In the context of recent developments in the field of perinatal studies Janov gives Leboyer hardly any notice, although he grudgingly recognizes that his own conclusions and findings are similar to Leboyer's. And he further acknowledges that Leboyer came to his conclusions from his extensive clinical practice, while Janov and Verny came to their conclusions from observing patients extensively while they are abreacting and re-living their traumatic birth experiences.
The unanimity of conclusions of these three authors should be hailed as a landmark in developmental and clinical psychology, not to speak of gynecology and obstetrics.
Comparing Janov and Verny further, Verny documents thoroughly and extensively. Janov documents selectively. Both books are "trade books," meant for the general reader.
Any reviewer who reviews a book so long after its original publication date is naturally curious what other reviewers have said. An extensive search reveals that there has been almost no critical notice in the general press and none in the professional-scientific press of Imprints. Verny and Kelly have fared only slightly better in the Canadian press.
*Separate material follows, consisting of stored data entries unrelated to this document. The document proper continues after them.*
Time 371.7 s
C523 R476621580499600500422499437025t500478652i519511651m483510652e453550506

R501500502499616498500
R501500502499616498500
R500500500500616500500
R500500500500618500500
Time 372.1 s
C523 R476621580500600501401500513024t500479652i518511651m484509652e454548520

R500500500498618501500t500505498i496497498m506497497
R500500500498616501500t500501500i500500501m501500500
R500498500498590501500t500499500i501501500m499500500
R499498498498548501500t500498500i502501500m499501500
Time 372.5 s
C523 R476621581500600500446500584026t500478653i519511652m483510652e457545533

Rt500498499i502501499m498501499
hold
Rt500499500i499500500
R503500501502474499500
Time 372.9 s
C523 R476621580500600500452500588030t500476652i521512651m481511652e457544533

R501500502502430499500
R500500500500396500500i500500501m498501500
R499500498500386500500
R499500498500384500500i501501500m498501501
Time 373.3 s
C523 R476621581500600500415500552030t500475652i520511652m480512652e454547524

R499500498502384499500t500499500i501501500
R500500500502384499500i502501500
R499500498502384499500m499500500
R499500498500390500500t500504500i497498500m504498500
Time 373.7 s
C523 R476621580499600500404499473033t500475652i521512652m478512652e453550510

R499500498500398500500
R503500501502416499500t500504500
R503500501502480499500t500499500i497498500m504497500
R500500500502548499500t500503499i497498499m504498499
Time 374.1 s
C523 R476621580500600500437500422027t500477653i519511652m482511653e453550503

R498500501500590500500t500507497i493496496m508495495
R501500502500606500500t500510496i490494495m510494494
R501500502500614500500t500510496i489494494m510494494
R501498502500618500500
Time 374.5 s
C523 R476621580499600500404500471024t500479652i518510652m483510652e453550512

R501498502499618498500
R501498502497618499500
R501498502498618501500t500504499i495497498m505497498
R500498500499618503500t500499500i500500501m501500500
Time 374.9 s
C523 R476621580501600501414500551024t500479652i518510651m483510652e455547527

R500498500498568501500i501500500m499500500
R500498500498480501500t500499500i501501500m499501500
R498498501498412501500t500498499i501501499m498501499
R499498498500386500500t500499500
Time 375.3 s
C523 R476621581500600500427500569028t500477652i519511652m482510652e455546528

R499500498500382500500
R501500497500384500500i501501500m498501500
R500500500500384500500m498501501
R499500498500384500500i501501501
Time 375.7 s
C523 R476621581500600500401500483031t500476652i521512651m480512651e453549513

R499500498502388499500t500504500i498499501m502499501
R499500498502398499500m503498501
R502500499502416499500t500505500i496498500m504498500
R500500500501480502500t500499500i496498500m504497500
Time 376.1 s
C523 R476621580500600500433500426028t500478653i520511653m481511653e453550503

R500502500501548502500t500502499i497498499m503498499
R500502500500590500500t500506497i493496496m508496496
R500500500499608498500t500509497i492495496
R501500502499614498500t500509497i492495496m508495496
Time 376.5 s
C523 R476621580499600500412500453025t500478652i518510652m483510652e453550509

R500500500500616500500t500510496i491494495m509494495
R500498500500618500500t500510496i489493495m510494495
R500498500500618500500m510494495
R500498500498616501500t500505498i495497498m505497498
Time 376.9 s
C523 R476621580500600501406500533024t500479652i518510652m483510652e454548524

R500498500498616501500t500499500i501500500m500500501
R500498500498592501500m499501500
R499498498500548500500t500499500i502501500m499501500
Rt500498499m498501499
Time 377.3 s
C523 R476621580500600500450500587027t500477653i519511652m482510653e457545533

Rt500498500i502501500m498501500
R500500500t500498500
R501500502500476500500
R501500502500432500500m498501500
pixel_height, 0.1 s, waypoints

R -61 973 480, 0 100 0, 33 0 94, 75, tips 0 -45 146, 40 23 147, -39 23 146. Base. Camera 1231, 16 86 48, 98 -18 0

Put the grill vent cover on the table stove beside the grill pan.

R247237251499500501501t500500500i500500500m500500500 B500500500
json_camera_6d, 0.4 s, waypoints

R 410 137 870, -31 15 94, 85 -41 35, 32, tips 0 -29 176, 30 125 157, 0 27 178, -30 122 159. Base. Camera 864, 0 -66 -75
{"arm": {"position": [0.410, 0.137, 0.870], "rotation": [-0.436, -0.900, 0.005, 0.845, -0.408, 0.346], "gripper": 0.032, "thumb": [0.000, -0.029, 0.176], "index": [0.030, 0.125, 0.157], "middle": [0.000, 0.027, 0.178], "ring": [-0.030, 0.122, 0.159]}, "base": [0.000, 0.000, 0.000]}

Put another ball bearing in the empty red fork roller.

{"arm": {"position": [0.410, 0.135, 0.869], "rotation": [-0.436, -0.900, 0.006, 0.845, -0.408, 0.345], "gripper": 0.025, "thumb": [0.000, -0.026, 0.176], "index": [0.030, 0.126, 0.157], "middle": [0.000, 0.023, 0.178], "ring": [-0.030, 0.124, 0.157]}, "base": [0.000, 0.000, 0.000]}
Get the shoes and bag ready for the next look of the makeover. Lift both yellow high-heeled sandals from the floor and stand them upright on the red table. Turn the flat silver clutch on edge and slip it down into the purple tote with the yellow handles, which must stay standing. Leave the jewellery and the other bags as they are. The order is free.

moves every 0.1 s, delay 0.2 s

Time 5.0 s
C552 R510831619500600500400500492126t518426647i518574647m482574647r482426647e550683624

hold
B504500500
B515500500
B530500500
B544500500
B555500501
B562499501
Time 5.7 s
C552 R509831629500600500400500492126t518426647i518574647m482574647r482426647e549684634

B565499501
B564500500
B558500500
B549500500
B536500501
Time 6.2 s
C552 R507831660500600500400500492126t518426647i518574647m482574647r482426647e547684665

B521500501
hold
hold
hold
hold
I am, however, happy to report that both books are still in print and have found their way into the paperback market, indicating that they have been selling well. Individuals interested in these books should be able to find them on shelves in public libraries and college libraries since both The Library Journal and Choice, a journal serving college and professional libraries, have reviewed them favorably. In Science Books and Films [ja/F 1984 cf. Book Review Digest (1984)] the following sentence written by Eric Seidnam appears about Imprints: "It is recommended for a select audience - Janovites." I couldn't disagree more! The label "Janovite" is new to me, certainly regrettable and isolating.
To return to Imprints itself: I enjoy reading and studying it. I believe it is a significant book. I recommend it to anyone who wants to familiarize him/herself with the therapeutic concepts around the birth trauma and its effects on personality and life style.
Arnold Buchheimer is presently retired. He was a privately practicing psychotherapist and professor emeritus at City University of New York, Baruch College, and the Graduate Center. He received his doctorate from the Ohio State University in 1953; and had a parallel career in psychotherapy and education for over thirty-five years.